Sinner withdrew from last week’s Paris Masters due to a virus and showed up early in Turin for training.
“This is for me the main event of the end of the year,” Sinner said.
As an Italian, Sinner will be the main focus of attention in Turin.
It’s the first time that Sinner will be playing at home since it was announced before his US Open title that he had tested positive in two separate drug tests earlier in the year.
A decision to clear Sinner of wrongdoing was appealed by the World Anti-Doping Agency in September and the Switzerland-based Court of Arbitration for Sport is expected to make a final ruling on the case early next year.
Sinner opened this year by winning the Australian Open to become the first Italian man to win a Grand Slam singles title in nearly a half-century — since Adriano Panatta raised the French Open trophy in 1976.
Alcaraz then claimed the French Open and Wimbledon titles to raise his career total to four Grand Slams.

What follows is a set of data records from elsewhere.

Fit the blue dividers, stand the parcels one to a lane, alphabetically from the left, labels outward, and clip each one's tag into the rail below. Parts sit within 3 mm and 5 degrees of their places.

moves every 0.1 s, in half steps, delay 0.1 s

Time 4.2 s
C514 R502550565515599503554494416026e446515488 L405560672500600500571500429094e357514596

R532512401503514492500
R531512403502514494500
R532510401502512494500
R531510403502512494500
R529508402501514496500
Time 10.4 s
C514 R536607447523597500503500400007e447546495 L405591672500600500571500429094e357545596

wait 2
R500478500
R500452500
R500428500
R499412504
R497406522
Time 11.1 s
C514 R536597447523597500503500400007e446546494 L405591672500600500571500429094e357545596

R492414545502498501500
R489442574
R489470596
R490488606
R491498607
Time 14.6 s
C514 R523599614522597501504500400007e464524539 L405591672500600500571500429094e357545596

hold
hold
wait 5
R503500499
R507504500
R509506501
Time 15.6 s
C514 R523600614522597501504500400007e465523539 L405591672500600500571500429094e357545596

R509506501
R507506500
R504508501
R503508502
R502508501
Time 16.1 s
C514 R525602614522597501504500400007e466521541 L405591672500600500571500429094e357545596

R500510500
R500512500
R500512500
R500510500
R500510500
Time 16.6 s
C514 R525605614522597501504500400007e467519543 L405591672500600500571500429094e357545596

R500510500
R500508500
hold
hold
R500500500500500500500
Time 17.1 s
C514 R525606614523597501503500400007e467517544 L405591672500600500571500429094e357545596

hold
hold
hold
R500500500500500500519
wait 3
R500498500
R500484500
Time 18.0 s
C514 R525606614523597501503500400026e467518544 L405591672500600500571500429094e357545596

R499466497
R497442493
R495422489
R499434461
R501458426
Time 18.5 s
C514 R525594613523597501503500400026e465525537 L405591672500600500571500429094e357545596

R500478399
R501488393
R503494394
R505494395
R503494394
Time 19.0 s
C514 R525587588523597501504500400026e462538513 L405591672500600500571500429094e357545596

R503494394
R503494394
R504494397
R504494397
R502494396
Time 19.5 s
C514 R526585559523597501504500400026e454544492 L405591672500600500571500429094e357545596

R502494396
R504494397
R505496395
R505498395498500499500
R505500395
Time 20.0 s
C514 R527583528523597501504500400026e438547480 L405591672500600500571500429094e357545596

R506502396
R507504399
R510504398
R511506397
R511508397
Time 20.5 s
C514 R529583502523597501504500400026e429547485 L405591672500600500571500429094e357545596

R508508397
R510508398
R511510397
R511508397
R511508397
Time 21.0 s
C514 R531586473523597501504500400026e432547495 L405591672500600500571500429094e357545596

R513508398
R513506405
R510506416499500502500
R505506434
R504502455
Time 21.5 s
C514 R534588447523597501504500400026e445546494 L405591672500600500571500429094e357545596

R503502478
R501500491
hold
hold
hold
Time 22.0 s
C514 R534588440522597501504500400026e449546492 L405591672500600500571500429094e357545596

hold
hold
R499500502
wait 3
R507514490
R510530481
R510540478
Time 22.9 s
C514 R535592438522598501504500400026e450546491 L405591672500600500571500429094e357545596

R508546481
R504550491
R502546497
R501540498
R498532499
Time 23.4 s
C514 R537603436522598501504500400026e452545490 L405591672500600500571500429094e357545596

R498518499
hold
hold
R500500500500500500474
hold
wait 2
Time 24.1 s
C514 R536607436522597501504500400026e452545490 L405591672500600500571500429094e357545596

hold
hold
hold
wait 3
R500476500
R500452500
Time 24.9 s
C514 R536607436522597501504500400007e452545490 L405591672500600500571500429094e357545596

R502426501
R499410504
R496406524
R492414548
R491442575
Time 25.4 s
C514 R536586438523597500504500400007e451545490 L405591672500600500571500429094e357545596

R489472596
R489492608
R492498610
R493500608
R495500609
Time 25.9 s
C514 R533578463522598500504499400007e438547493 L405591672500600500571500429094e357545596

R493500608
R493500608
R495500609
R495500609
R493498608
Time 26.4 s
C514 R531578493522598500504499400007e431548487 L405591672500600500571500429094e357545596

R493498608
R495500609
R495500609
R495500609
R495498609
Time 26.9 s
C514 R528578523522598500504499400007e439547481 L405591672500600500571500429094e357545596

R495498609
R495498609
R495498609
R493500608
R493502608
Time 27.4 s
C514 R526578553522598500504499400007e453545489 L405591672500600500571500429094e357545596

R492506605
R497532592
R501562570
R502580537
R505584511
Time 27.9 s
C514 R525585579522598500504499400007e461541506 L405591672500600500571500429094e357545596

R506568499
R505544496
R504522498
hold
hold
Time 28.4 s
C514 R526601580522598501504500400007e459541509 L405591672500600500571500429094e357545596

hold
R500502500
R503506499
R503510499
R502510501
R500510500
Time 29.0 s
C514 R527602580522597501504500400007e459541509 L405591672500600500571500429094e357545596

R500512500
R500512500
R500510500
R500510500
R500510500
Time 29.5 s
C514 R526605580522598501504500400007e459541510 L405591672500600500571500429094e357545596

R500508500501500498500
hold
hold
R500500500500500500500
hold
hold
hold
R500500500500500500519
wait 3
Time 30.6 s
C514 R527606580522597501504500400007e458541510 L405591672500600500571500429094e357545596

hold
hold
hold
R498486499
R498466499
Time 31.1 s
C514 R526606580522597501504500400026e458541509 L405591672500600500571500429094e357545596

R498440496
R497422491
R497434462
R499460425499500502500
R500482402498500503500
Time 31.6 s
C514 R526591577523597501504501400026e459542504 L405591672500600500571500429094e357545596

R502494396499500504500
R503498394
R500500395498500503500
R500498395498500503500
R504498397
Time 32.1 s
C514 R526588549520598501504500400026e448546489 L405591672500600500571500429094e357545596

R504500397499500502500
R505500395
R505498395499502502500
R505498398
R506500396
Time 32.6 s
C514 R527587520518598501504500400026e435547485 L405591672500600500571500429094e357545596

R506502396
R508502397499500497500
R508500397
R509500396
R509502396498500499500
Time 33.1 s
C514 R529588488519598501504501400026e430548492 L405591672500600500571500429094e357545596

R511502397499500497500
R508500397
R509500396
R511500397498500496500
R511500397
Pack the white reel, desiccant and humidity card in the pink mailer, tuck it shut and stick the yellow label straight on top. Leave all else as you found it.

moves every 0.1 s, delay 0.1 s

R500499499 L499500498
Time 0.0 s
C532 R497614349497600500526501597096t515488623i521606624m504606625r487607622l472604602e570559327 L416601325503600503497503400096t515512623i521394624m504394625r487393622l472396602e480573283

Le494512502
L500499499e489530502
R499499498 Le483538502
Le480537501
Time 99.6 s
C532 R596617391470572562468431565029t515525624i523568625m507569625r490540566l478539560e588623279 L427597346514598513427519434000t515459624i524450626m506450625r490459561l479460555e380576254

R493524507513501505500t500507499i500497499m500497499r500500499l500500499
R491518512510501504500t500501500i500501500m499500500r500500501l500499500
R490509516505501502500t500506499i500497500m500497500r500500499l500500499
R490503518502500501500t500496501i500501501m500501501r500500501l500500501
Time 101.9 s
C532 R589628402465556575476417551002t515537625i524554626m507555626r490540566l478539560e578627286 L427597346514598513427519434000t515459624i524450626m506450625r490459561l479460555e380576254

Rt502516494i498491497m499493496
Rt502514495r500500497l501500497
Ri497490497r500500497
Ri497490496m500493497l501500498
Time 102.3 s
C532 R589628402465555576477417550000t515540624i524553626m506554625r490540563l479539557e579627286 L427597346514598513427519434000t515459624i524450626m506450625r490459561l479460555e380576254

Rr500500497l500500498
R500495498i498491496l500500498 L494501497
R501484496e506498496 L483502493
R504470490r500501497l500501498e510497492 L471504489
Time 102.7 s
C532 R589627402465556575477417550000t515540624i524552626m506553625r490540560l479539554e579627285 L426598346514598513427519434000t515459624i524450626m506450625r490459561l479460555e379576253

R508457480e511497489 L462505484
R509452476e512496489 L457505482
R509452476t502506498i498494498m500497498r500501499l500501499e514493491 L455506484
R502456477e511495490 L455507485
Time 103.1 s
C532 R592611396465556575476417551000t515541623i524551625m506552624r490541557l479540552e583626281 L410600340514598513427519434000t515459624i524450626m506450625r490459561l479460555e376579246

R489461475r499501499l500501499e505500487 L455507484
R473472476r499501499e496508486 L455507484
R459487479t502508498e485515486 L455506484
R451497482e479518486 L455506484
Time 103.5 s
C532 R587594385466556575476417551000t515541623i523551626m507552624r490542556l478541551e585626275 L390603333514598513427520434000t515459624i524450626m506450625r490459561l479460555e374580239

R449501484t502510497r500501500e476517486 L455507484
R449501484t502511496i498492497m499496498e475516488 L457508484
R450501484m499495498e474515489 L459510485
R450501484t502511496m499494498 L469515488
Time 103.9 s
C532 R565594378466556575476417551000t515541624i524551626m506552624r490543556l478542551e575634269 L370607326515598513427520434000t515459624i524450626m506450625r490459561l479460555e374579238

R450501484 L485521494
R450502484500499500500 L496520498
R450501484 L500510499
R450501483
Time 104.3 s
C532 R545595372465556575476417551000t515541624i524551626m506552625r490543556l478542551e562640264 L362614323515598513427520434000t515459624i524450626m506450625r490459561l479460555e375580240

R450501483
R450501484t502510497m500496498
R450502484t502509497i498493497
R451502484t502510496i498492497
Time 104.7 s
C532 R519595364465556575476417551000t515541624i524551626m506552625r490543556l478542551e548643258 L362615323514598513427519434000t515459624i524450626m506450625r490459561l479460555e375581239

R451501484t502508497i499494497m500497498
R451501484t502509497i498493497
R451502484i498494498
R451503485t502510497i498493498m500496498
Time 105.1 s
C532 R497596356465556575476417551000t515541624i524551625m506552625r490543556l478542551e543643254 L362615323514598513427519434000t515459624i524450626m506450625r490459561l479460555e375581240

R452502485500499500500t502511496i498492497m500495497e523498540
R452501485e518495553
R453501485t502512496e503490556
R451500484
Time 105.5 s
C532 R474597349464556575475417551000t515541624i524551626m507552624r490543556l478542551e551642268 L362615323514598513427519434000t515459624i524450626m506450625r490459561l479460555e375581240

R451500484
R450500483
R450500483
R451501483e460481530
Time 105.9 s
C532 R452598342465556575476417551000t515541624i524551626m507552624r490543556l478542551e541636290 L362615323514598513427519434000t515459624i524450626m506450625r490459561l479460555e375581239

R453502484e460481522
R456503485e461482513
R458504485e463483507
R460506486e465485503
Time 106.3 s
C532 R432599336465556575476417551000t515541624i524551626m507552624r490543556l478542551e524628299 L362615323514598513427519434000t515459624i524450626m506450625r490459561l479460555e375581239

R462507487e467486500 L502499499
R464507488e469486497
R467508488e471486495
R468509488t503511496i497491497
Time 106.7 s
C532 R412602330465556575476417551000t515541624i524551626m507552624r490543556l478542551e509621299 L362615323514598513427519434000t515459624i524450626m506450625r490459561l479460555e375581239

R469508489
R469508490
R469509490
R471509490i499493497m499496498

Sinner responded by winning the US Open.
Alcaraz won all three official meetings with Sinner this year and holds a 6-4 advantage in their career head-to-head rivalry. Last month, Sinner beat Alcaraz in the Six Kings Slam exhibition in Saudi Arabia.
Zverev won in Paris last week and looks for a 3rd title at finals The only two players in the field to have won the finals are Zverev and Medvedev.
Zverev won in London in 2018 and in Turin in 2021; while Medvedev triumphed in 2020 — the final year the event was held in London.
Zverev enters in solid form coming off a title at the Paris Masters.
Fritz is looking to add another big result after his maiden Grand Slam final at the US Open; Ruud was a finalist in 2022; De Minaur is making his tournament debut; and Rublev is making his fifth straight appearance.
Biggest prize money on the men’s tour: $4.8 million If a player wins all five of his matches en route to the trophy, he will earn $4.8 million — the largest winner’s prize on the men’s tour.
That’s significantly more than what Sinner and Alcaraz earned for their victories at the US Open ($3.6 million) and Wimbledon (2.7 million pounds or $3.45 million) this year.